Denticles/pulp stones:

Denticles are formed around foci of mineralizing pulp tissue


components such as collagen and nerve fibers, blood vessels, ground
substance, inflammed and necrotic cells. Denticles are composed of
tubular dentin and atubular mineralized material and can be attached or
embedded being partially or completely surrounded by dentin. In the
apical third of the root approximately 15% of teeth show pulp stone and
more than one pulp stone is usually found.

Clinical significance:

Denticles found within the pulp tissue in the apical third of the root
may account for some difficulties in root canal instrumentation. During
reaming or filing of root canal they may become detached and impacted
into the apical foramen rendering further instrumentation difficult.
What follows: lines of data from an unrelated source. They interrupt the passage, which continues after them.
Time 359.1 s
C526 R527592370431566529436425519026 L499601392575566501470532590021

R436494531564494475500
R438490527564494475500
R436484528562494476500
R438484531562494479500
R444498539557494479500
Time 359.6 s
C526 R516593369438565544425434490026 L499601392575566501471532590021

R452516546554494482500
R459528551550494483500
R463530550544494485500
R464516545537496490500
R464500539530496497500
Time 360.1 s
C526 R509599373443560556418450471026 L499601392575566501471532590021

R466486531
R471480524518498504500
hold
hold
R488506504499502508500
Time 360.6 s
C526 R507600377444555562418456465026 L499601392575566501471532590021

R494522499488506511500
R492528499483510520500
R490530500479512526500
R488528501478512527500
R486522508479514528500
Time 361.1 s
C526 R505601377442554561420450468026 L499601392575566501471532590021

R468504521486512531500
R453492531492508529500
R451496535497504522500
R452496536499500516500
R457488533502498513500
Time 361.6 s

Secondary dentin and cementum deposition:

Secondary dentin is deposited contiuously by the radicluar pulp


tissue. Secondary dentin is seen on the root canal walls of some teeth and
in greater quantities in periodontlally involved teeth. Towards the apex of
the tooth, the dentinal tubules appear to blend with cementum canaliculi.

Clinical significance:
The apical foramen or foramina tend to become obliterate by both
the deposition of secondary dentin within the root canal and by the
deposition of cementum outside the root canal. Continuous dentin and
cementum deposition will reduce the size of apical foramen but complete
closure does not occur as long as vital pulp tissue remain.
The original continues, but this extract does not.